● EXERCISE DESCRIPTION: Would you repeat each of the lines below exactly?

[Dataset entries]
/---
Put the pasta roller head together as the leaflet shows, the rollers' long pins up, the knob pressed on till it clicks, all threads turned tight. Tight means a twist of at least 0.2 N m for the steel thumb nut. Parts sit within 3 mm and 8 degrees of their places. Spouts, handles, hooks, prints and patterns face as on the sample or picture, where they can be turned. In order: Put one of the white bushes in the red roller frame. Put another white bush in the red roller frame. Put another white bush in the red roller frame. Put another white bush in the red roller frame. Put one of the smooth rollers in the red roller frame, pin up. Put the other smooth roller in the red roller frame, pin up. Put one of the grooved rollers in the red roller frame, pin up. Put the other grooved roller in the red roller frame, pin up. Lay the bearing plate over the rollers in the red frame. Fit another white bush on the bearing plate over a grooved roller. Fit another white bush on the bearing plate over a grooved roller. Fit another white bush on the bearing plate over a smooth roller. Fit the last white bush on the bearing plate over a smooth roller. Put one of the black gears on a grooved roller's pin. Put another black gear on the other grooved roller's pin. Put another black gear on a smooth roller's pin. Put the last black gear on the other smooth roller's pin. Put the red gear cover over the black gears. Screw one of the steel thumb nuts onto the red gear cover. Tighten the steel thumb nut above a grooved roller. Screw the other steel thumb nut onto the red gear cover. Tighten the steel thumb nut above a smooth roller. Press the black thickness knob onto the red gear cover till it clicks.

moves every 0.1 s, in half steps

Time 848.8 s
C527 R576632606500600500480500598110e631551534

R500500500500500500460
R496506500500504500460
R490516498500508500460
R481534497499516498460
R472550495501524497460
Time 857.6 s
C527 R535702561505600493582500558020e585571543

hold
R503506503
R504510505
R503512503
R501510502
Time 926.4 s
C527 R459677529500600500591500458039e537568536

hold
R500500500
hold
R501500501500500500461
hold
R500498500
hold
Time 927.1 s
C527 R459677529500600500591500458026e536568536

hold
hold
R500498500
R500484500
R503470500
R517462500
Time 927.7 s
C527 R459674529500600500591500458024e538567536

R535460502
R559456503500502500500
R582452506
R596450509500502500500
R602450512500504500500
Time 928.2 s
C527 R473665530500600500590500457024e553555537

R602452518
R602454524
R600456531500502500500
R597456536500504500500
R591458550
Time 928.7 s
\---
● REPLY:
Put the pasta roller head together as the leaflet shows, the rollers' long pins up, the knob pressed on till it clicks, all threads turned tight. Tight means a twist of at least 0.2 N m for the steel thumb nut. Parts sit within 3 mm and 8 degrees of their places. Spouts, handles, hooks, prints and patterns face as on the sample or picture, where they can be turned. In order: Put one of the white bushes in the red roller frame. Put another white bush in the red roller frame. Put another white bush in the red roller frame. Put another white bush in the red roller frame. Put one of the smooth rollers in the red roller frame, pin up. Put the other smooth roller in the red roller frame, pin up. Put one of the grooved rollers in the red roller frame, pin up. Put the other grooved roller in the red roller frame, pin up. Lay the bearing plate over the rollers in the red frame. Fit another white bush on the bearing plate over a grooved roller. Fit another white bush on the bearing plate over a grooved roller. Fit another white bush on the bearing plate over a smooth roller. Fit the last white bush on the bearing plate over a smooth roller. Put one of the black gears on a grooved roller's pin. Put another black gear on the other grooved roller's pin. Put another black gear on a smooth roller's pin. Put the last black gear on the other smooth roller's pin. Put the red gear cover over the black gears. Screw one of the steel thumb nuts onto the red gear cover. Tighten the steel thumb nut above a grooved roller. Screw the other steel thumb nut onto the red gear cover. Tighten the steel thumb nut above a smooth roller. Press the black thickness knob onto the red gear cover till it clicks.

moves every 0.1 s, in half steps

Time 848.8 s
C527 R576632606500600500480500598110e631551534

R500500500500500500460
R496506500500504500460
R490516498500508500460
R481534497499516498460
R472550495501524497460
Time 857.6 s
C527 R535702561505600493582500558020e585571543

hold
R503506503
R504510505
R503512503
R501510502
Time 926.4 s
C527 R459677529500600500591500458039e537568536

hold
R500500500
hold
R501500501500500500461
hold
R500498500
hold
Time 927.1 s
C527 R459677529500600500591500458026e536568536

hold
hold
R500498500
R500484500
R503470500
R517462500
Time 927.7 s
C527 R459674529500600500591500458024e538567536

R535460502
R559456503500502500500
R582452506
R596450509500502500500
R602450512500504500500
Time 928.2 s
C527 R473665530500600500590500457024e553555537

R602452518
R602454524
R600456531500502500500
R597456536500504500500
R591458550
Time 928.7 s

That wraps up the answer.